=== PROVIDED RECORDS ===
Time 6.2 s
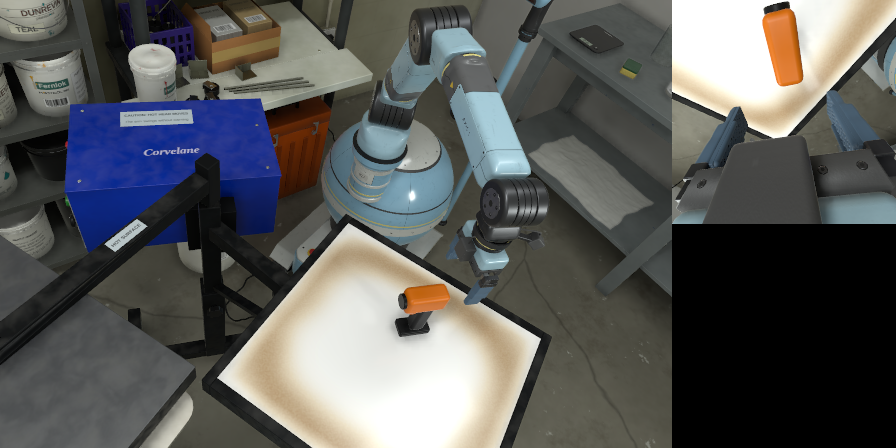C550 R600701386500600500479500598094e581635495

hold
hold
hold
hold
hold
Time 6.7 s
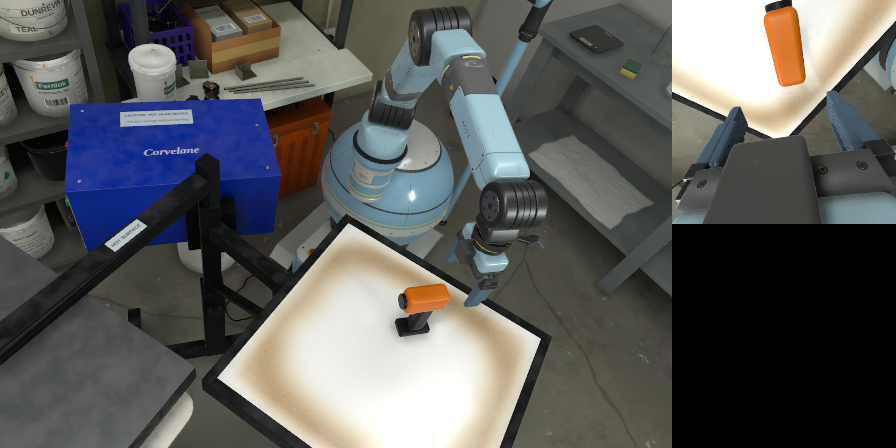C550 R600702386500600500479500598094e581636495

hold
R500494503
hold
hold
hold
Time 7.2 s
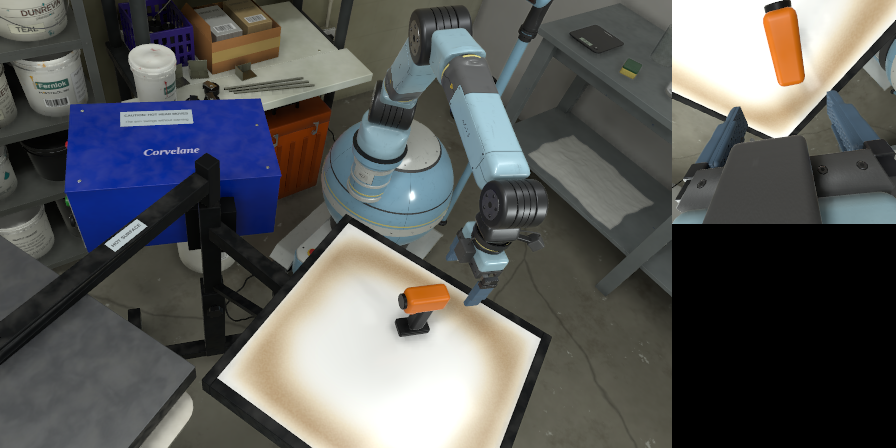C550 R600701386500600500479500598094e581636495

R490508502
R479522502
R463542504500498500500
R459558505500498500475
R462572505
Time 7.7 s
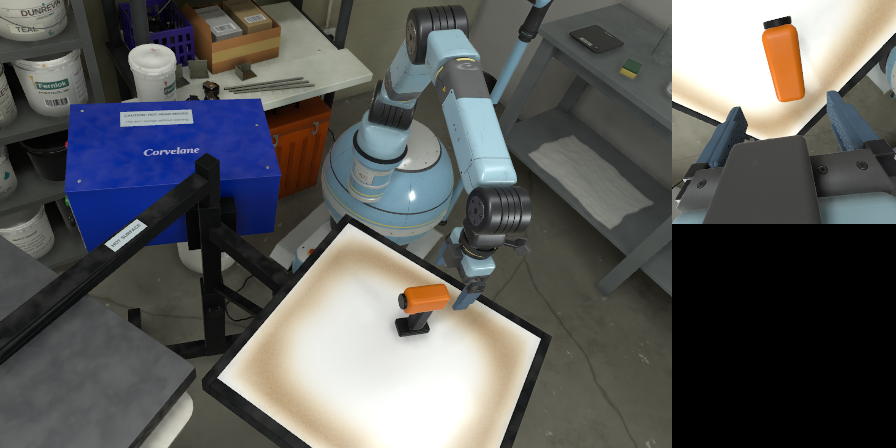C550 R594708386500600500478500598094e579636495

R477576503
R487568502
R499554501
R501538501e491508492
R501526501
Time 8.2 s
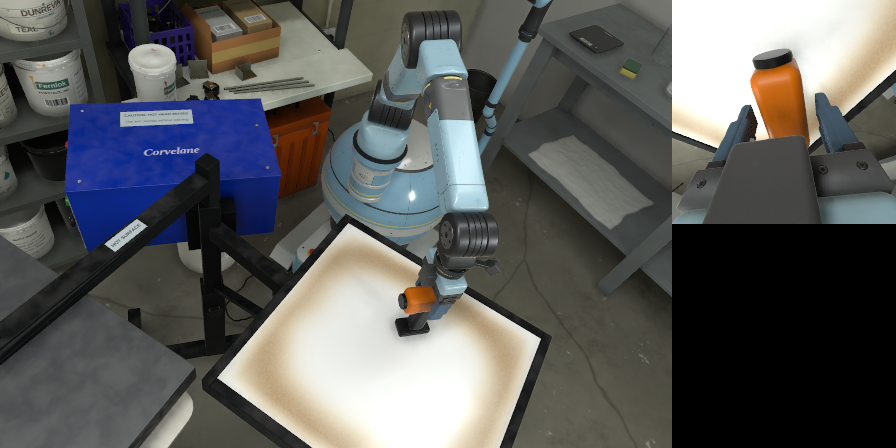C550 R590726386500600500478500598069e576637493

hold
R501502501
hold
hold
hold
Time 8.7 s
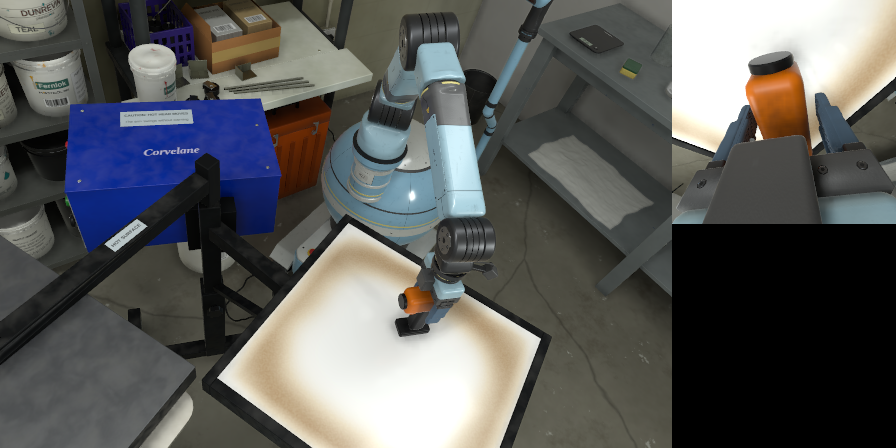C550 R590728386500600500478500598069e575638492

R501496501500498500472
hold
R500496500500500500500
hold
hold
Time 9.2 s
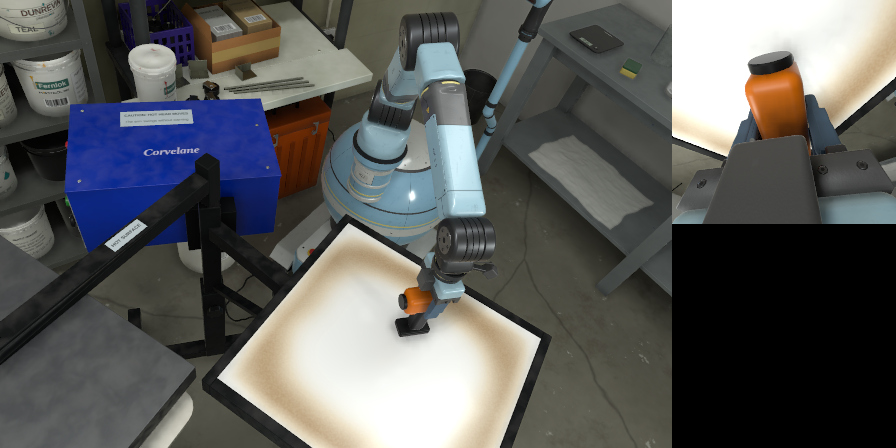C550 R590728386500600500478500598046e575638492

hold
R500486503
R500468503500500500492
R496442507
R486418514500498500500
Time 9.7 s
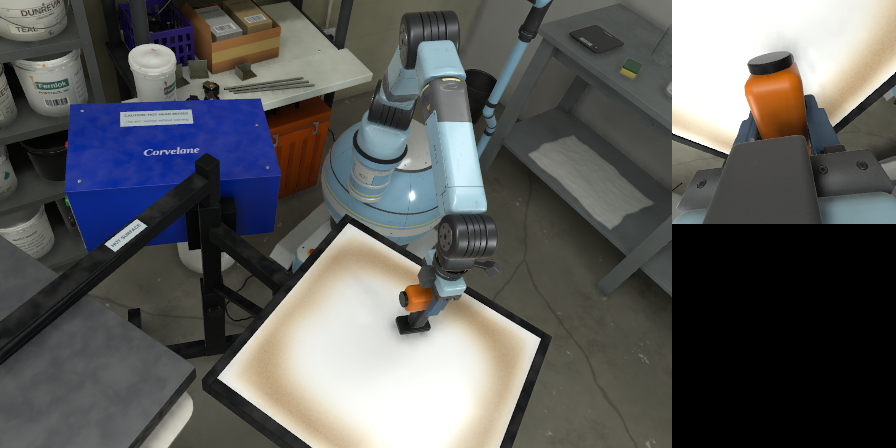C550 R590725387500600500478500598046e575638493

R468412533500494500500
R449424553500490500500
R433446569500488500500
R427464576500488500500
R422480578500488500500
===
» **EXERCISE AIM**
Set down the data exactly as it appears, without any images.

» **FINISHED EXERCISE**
Time 6.2 s
C550 R600701386500600500479500598094e581635495

hold
hold
hold
hold
hold
Time 6.7 s
C550 R600702386500600500479500598094e581636495

hold
R500494503
hold
hold
hold
Time 7.2 s
C550 R600701386500600500479500598094e581636495

R490508502
R479522502
R463542504500498500500
R459558505500498500475
R462572505
Time 7.7 s
C550 R594708386500600500478500598094e579636495

R477576503
R487568502
R499554501
R501538501e491508492
R501526501
Time 8.2 s
C550 R590726386500600500478500598069e576637493

hold
R501502501
hold
hold
hold
Time 8.7 s
C550 R590728386500600500478500598069e575638492

R501496501500498500472
hold
R500496500500500500500
hold
hold
Time 9.2 s
C550 R590728386500600500478500598046e575638492

hold
R500486503
R500468503500500500492
R496442507
R486418514500498500500
Time 9.7 s
C550 R590725387500600500478500598046e575638493

R468412533500494500500
R449424553500490500500
R433446569500488500500
R427464576500488500500
R422480578500488500500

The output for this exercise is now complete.